Definition 10.1.1: The Statistical Bond
Two variables $X$ and $Y$ are considered related if there is any change in the conditional distribution of $Y$, given $X = x$, as $x$ changes. Conversely, a state of "no relationship" is mathematically equivalent to the independence of $X$ and $Y$.
Variables $X$ and $Y$ are unrelated if and only if $f(y|x) = f(y)$ for all values of $x$. This implies that the joint relative frequency function can be factored as:
$$f(x, y) = f(x)f(y)$$
Therefore, testing for a relationship is fundamentally a test of Independence.
Mechanisms of Change
A relationship is identified by any shift in the conditional density function (as shown in Figure 10.1.1). This includes:
- Mean Shift: The expected value $E(Y|X)$ changes (the most common focus).

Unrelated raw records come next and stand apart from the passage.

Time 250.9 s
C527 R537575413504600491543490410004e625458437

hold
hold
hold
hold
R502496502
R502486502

- Variance Shift: The spread or uncertainty of $Y$ depends on $X$ (Heteroscedasticity).
- Shape Change: The overall distribution transforms (e.g., from symmetric to skewed).

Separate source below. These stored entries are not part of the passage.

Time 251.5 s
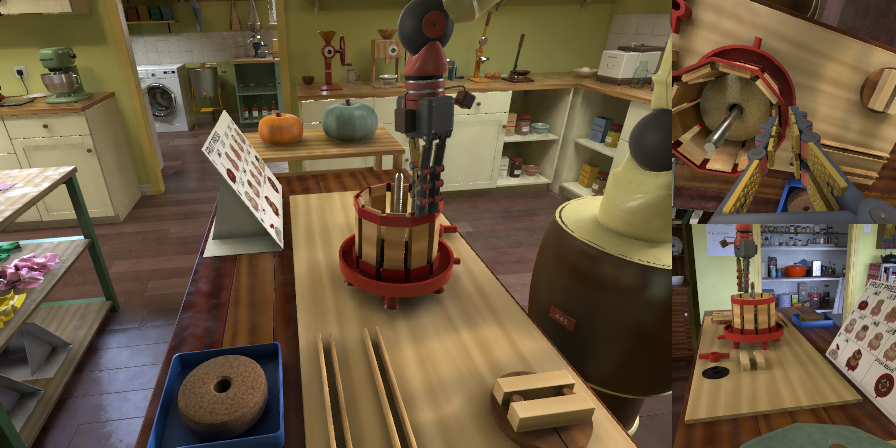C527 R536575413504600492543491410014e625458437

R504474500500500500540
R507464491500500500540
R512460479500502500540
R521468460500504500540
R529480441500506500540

Establishing Causality through Design
A statistical relationship does not imply causality. To claim that $X$ causes $Y$, we must account for confounding variables through the Design of Experiments:
- Control Treatments: Provides a baseline for comparison.

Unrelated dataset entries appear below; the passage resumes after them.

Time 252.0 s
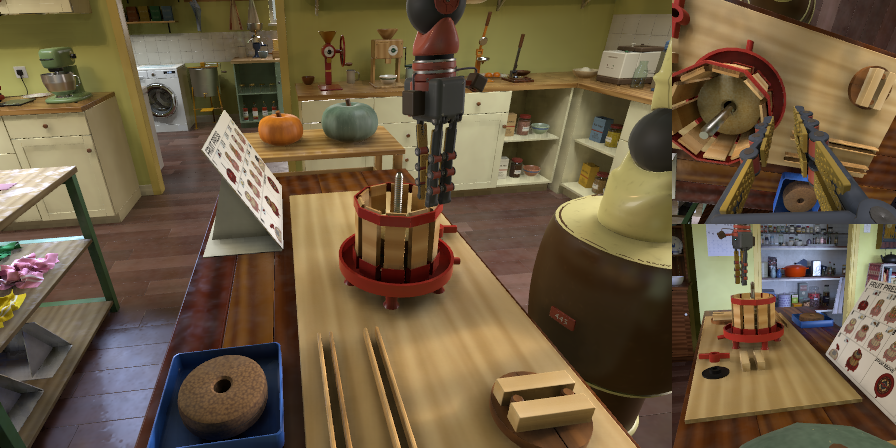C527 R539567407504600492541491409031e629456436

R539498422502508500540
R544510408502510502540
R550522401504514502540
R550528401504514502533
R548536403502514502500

- Placebo Effect: Mitigation of perceived improvement through inactive treatments.
- Blinding: Using blind experiments (recipients unaware) and double-blind experiments (recipients and researchers unaware) to eliminate bias.
- Blocking: As seen in Example 10.1.7, we use blocking variables ($W$, like soil fertility) to ensure the relationship between wheat type ($X$) and yield ($Y$) is not confounded by pre-existing conditions.